Vor einem Monat, am 24.November, marschierten wir 25 km vom zentralen
Flüchlingslager in Traiskirchen nach Wien um gegen die
menschenverachtenden Zustände im Umgang mit Geflüchteten zu
protestieren.
- Dass wir beengt in überbelegten Unterkünften untergebracht werden.
- Dass uns Dolmetscher zugeteilt werden, die wir oft als zynische
Handlanger eines rassistischen Systems erleben.
- Dass man uns von der staatlichen Wohlfahrt abhängig macht, weil man
uns nicht erlaubt zu arbeiten.
- Dass man uns ohne angemessene Prüfung unserer Fälle Asyl in
Österreich verweigert.
- Dass man uns, aufgrund der „DUBLIN“-Verordnungen, nicht erlaubt in
einem andren europäischen Land darum anzusuchen.
- Dass uns das elementare Menschenrecht auf Freizügigkeit genommen wird.
(Erst dürfen wir Traiskirchen nicht verlassen, - eine Fahrt nach Wien
wird mit 200 Euro bestraft-, dann werden wir in entlegene Dörfer
transferiert, abgeschnitten von FreundInnen, von Rechtsberatung, von
solidarischen Menschen und Comunities.)
- Dass wirtschaftliche und soziale Not nicht als Fluchtgrund anerkannt
werden.
Nachdem nach über drei Wochen Protestcamp im Sigmund-Freud-Park vor
der Votivkirche und 2128 Unterstützungserklärungen solidarischer
Menschen auf unserer Website (http://refugeecampvienna.noblogs.org/)
immer noch keine/r der verantwortlichen PolitikerInnen sich auch nur
zu einem Gespräch bereit gezeigt hätte, suchten wir am Dienstag den
18.12. Schutz und Hilfe in der Votivkirche.
Daraufhin luden die Caritas und die Katholische Kirche zu einem Runden
Tisch mit VertreterInnen von NGO’s und dem Innenministerium und drei
von uns protestierenden Flüchtlingen.
Am Freitag, kurz vor dem Treffen, durchkämmten über zwanzig Polizisten
das Flüchtlingscamp am Sigmund-Freud-Platz. „Routinekontrolle“ nannten
sie diese Einschüchterungsmaßnahme, bei der vier Flüchtlingen ihre
Asylkarten abgenommen wurden.
Daraufhin gingen alle Flüchtlinge zum Runden Tisch, es wurden aber nur
fünf von uns zugelassen.
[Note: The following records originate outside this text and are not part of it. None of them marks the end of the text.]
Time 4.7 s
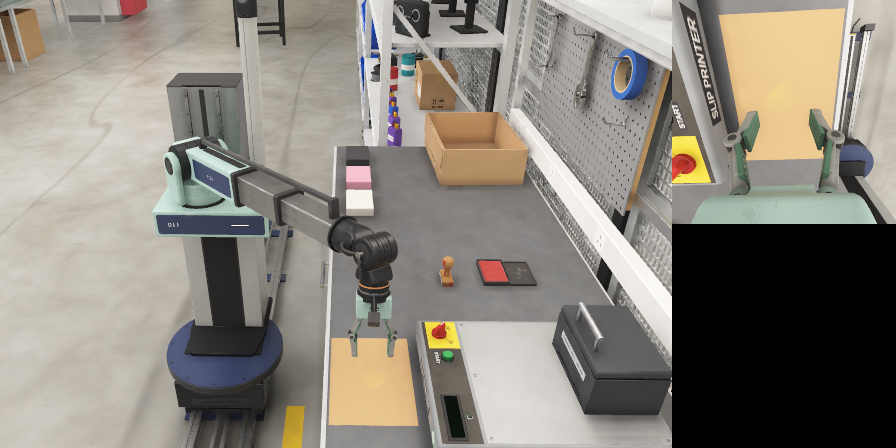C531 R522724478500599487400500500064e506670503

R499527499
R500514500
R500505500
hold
Die Caritas bot dann allen protestierenden
Flüchtlingen warme Unterkünfte an. Wir lehnten das Angebot ab, denn
wir haben diese Kampagne nicht gestartet, um warme Unterkünfte zu
bekommen, sondern damit unsere Forderungen erfüllt werden.
Wir lehnen es ab, die Kirche und das Camp zu verlassen, so lange
unsere politischen Forderungen nicht einmal ansatzweise ernst
genommen werden.
Wir fordern weiter:
- Das Recht zu arbeiten.
- Das Recht auf freie Wahl des Aufenthaltsortes.
- Die Löschung der Fingerabdrücke aus der europäischen
Fingerabdruckkartei Eurodac, wenn ein Asylverfahren negativ beendet
wurde, so dass man in einem andren EU-Land erneut einen Antrag stellen
kann.
- Bleiberecht für alle jetzt in Österreich lebenden Flüchtlinge und
Asylsuchenden, also eine einmalige Legalisierung aller Menschen ohne
Papiere, wie es das in Frankreich und Spanien schon öfter gab,.
Das heißt:
Wir bleiben also nicht etwas deshalb weiter in der Votivkirche und im
Camp, weil wir nirgends anders unterkämen, sondern weil wir den Kampf
um Menschenrechte für alle nach Österreich Geflüchteten für wichtiger
und bedeutsamer halten als eine warme Nacht heute, morgen und
übermorgen.
Weil die politisch Verantwortlichen, statt unsere Forderungen zu
erfüllen, uns mit der Polizei einzuschüchtern versuchen, beschlossen
wir am 22.Dezember um 23 Uhr, in den Hungerstreik zu treten.
Also: Kommen Sie am 24.Dezember ins Flüchtlingscamp.
Bringen Sie Kekse und Kinderpunsch mit. Auch Brennholz und warme
Decken sind hilfreich.
Bringen Sie ihre winterfesten Musikinstrumente und ihre
BandkollegInnen und spielen Sie ein Lied für die Würde und die
Menschenrechte für alle.
Nehmen Sie ihre Kinder mit, erklären Sie ihnen, was passiert, es ist
ein historischer Moment, in dem man mehr über Politik lernen kann, als
in jeglicher Schule oder Universität..
Bis 24 Uhr Zusammensitzen am Blechtonnenlagerfeuer,
ab 24 Uhr große, laute, fette Weihnachtsparty
Im Flüchtlingscamp am Sigmund-Freud-Park. U 2 Schottentor/ Universität.